Scientists have engineered cartilage cells to produce an anti-inflammatory drug when under stress.
The drug blocked the destructive effects of inflammation, highlighting the potential of the approach. In the future, cartilage and replacement tissues may be "designed" to defend themselves against rejection.
Why "program" the cartilage to heal itself
Joints such as those in the knees and hands rely on cartilage tissue to prevent bones from rubbing together. Wear over a lifetime can cause cartilage to break down, and the painful condition called osteoarthritis.
Symptoms of osteoarthritis can include joint pain, stiffness, and swelling. Hundreds of millions of adults around the world live with this condition. Currently, there are no treatments to prevent or reverse its progression.
The researchers were interested in growing new cartilage in the laboratory to be able to implant it in the joints. However, joints with arthritis contain many molecules that promote chronic inflammation. This inflammation, in addition to the physical stress produced by normal movement, it can also quickly destroy replacement cartilage.

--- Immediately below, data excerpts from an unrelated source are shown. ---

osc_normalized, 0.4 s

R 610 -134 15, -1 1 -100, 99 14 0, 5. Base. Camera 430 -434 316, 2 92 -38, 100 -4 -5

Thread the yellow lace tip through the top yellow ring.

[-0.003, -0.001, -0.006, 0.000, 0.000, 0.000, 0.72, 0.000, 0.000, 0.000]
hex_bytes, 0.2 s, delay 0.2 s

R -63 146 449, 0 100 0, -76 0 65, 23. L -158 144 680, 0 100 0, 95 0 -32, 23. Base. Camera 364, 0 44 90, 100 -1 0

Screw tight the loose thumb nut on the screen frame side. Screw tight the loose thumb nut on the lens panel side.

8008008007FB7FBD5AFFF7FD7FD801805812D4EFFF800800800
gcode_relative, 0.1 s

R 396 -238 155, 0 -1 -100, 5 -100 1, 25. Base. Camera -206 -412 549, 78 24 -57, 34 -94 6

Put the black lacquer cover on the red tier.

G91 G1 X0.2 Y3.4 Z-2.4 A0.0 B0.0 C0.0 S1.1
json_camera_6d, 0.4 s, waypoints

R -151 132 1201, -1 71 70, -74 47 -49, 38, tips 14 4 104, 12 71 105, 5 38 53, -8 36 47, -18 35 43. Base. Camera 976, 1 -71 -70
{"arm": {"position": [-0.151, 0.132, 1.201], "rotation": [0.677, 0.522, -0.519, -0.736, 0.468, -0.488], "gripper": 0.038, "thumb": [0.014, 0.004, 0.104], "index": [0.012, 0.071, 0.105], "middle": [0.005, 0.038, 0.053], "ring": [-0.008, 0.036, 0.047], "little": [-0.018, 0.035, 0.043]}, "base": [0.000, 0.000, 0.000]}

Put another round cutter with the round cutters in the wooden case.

A research group led by Dr. Farshid Guilak of Washington University in St. Louis tested whether cartilage cells could be designed to protect themselves from inflammation. In a proof-of-concept study, the team altered the cartilage cells of the pigs to produce an anti-inflammatory molecule when you are stressed.
The results were published in Science Advances.
The researchers first identified a protein called TRPV4 in the cartilage cell membrane that detects changes within the cells under compression. They found that TRPV4 is activated by a change in the fluid in the cells called osmotic load. The protein can also be triggered by mechanical forces.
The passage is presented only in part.